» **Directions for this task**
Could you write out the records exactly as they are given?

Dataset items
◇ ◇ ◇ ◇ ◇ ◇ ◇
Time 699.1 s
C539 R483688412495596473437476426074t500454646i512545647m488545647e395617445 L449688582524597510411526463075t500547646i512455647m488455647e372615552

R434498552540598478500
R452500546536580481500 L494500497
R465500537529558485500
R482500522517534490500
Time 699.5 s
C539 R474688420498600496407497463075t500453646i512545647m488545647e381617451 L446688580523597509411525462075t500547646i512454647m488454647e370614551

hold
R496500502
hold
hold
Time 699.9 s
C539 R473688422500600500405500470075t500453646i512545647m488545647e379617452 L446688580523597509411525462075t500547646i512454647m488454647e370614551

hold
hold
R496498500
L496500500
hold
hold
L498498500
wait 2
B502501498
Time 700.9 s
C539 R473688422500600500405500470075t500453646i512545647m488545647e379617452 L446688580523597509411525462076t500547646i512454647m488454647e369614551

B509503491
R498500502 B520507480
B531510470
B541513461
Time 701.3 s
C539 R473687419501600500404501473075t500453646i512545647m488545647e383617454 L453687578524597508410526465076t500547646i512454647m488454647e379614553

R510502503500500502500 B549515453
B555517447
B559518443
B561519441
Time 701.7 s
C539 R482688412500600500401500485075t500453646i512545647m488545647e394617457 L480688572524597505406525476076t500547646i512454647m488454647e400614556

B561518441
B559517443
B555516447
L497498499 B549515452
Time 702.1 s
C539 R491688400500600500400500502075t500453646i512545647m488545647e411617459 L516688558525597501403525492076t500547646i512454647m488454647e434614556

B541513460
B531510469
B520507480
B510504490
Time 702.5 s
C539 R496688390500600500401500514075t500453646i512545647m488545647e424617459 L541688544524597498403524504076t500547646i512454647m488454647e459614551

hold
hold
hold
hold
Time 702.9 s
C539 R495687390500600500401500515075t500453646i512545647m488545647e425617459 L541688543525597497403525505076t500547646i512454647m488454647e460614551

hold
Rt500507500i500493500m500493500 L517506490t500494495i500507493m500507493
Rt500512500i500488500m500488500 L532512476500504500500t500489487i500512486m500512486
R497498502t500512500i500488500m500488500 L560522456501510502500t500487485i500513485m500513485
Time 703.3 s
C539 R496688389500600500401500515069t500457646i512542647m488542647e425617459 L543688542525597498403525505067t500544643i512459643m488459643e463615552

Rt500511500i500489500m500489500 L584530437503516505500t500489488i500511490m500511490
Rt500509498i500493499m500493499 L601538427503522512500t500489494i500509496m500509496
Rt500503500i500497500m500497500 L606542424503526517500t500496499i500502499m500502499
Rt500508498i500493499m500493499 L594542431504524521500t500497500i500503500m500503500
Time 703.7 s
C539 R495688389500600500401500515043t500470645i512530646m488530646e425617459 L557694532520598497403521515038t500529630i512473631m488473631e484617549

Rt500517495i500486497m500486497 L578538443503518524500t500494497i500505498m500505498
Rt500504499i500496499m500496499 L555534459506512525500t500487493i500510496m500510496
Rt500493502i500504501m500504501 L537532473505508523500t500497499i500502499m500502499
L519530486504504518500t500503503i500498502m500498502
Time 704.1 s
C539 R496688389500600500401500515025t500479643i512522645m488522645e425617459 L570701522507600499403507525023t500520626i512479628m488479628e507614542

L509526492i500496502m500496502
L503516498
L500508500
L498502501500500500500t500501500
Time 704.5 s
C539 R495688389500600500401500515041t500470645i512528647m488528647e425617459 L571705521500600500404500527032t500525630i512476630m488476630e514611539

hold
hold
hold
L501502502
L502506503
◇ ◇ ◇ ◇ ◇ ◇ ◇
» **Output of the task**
Time 699.1 s
C539 R483688412495596473437476426074t500454646i512545647m488545647e395617445 L449688582524597510411526463075t500547646i512455647m488455647e372615552

R434498552540598478500
R452500546536580481500 L494500497
R465500537529558485500
R482500522517534490500
Time 699.5 s
C539 R474688420498600496407497463075t500453646i512545647m488545647e381617451 L446688580523597509411525462075t500547646i512454647m488454647e370614551

hold
R496500502
hold
hold
Time 699.9 s
C539 R473688422500600500405500470075t500453646i512545647m488545647e379617452 L446688580523597509411525462075t500547646i512454647m488454647e370614551

hold
hold
R496498500
L496500500
hold
hold
L498498500
wait 2
B502501498
Time 700.9 s
C539 R473688422500600500405500470075t500453646i512545647m488545647e379617452 L446688580523597509411525462076t500547646i512454647m488454647e369614551

B509503491
R498500502 B520507480
B531510470
B541513461
Time 701.3 s
C539 R473687419501600500404501473075t500453646i512545647m488545647e383617454 L453687578524597508410526465076t500547646i512454647m488454647e379614553

R510502503500500502500 B549515453
B555517447
B559518443
B561519441
Time 701.7 s
C539 R482688412500600500401500485075t500453646i512545647m488545647e394617457 L480688572524597505406525476076t500547646i512454647m488454647e400614556

B561518441
B559517443
B555516447
L497498499 B549515452
Time 702.1 s
C539 R491688400500600500400500502075t500453646i512545647m488545647e411617459 L516688558525597501403525492076t500547646i512454647m488454647e434614556

B541513460
B531510469
B520507480
B510504490
Time 702.5 s
C539 R496688390500600500401500514075t500453646i512545647m488545647e424617459 L541688544524597498403524504076t500547646i512454647m488454647e459614551

hold
hold
hold
hold
Time 702.9 s
C539 R495687390500600500401500515075t500453646i512545647m488545647e425617459 L541688543525597497403525505076t500547646i512454647m488454647e460614551

hold
Rt500507500i500493500m500493500 L517506490t500494495i500507493m500507493
Rt500512500i500488500m500488500 L532512476500504500500t500489487i500512486m500512486
R497498502t500512500i500488500m500488500 L560522456501510502500t500487485i500513485m500513485
Time 703.3 s
C539 R496688389500600500401500515069t500457646i512542647m488542647e425617459 L543688542525597498403525505067t500544643i512459643m488459643e463615552

Rt500511500i500489500m500489500 L584530437503516505500t500489488i500511490m500511490
Rt500509498i500493499m500493499 L601538427503522512500t500489494i500509496m500509496
Rt500503500i500497500m500497500 L606542424503526517500t500496499i500502499m500502499
Rt500508498i500493499m500493499 L594542431504524521500t500497500i500503500m500503500
Time 703.7 s
C539 R495688389500600500401500515043t500470645i512530646m488530646e425617459 L557694532520598497403521515038t500529630i512473631m488473631e484617549

Rt500517495i500486497m500486497 L578538443503518524500t500494497i500505498m500505498
Rt500504499i500496499m500496499 L555534459506512525500t500487493i500510496m500510496
Rt500493502i500504501m500504501 L537532473505508523500t500497499i500502499m500502499
L519530486504504518500t500503503i500498502m500498502
Time 704.1 s
C539 R496688389500600500401500515025t500479643i512522645m488522645e425617459 L570701522507600499403507525023t500520626i512479628m488479628e507614542

L509526492i500496502m500496502
L503516498
L500508500
L498502501500500500500t500501500
Time 704.5 s
C539 R495688389500600500401500515041t500470645i512528647m488528647e425617459 L571705521500600500404500527032t500525630i512476630m488476630e514611539

hold
hold
hold
L501502502
L502506503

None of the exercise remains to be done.